Iranian President Masoud Pezeshkian announced Thursday that he had met Supreme Leader Mojtaba Khamenei, at some point, on some unspecified date, in some undisclosed location.
"What struck me most during this meeting was the vision and the humble, sincere approach of the Supreme Leader," Pezeshkian said in a video broadcast by state television.
No date. No image. No footage. No independent witness. Just a presidential testimonial, delivered to a state broadcaster whose relationship with the truth has always been, at best, complicated.
Mojtaba Khamenei has not been seen in public since his nomination as Supreme Leader was announced on 9 March, itself a rushed, opaque process following the death of his father Ali Khamenei, killed alongside dozens of senior officials in the joint US-Israeli strikes of 28 February.
On that first day of war, Mojtaba was reportedly gravely wounded. Some sources go further, suggesting he may not have survived at all.
Since his designation, the new Supreme Leader has communicated exclusively through written statements.
His portrait is plastered across Iranian streets. His voice has never been heard. His face has not been shown. For a man who is supposedly running one of the most consequential states in the Middle East, he maintains a remarkably spectral presence.
A republic built on strategic lying
What makes Pezeshkian's claim particularly unconvincing is its context. The Islamic Republic has a long, well-documented tradition of manufacturing reality when reality becomes inconvenient.
The regime spent years denying it had shot down a Ukrainian passenger jet, before satellite evidence made denial impossible. It fabricated military victories throughout the Iran-Iraq war. It doctored photographs of missile tests.
It announced the death of dissidents as "suicides." It broadcast forced confessions. It told its people that protests were foreign-orchestrated conspiracies, while the world watched Iranians being shot in the streets.

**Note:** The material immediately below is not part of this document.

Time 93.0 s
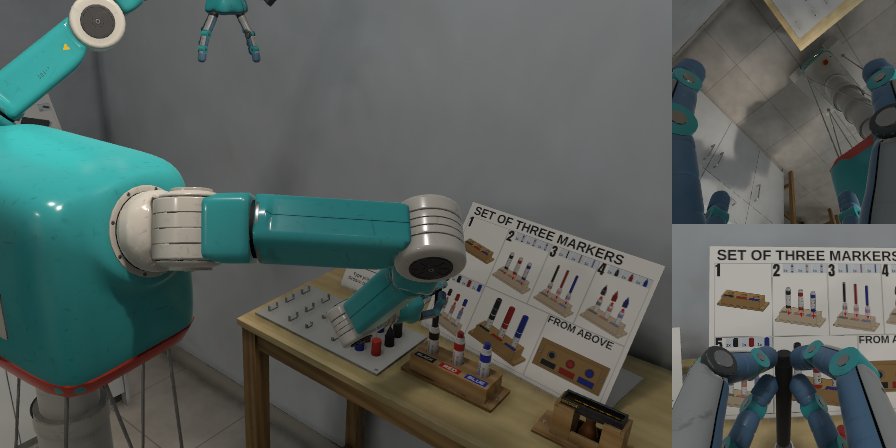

Claiming that a gravely wounded - or deceased - Supreme Leader received the president for a meeting of visionary humility fits neatly into this tradition. It is the Islamic Republic doing what the Islamic Republic does: constructing a narrative, demanding belief, and punishing doubt.

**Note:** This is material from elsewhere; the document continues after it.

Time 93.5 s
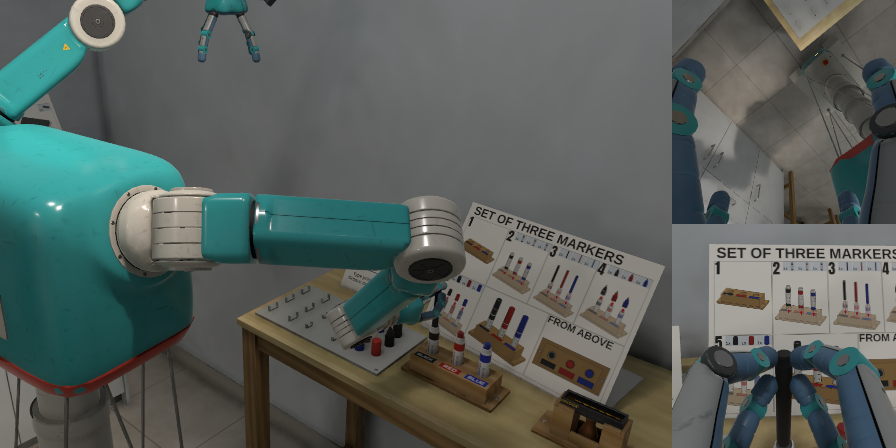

The propaganda of the phantom leader
The strategy is transparent but not without purpose. An invisible Supreme Leader is a liability, it raises questions about succession, stability and legitimacy that the regime cannot afford to answer openly.
A Supreme Leader who "receives" the president, who issues statements, whose portrait fills the public space, that is a Supreme Leader who still governs, at least in the story the regime tells itself and its people.
Whether Mojtaba Khamenei is alive, incapacitated or dead, the Islamic Republic will say whatever serves the moment. It always has.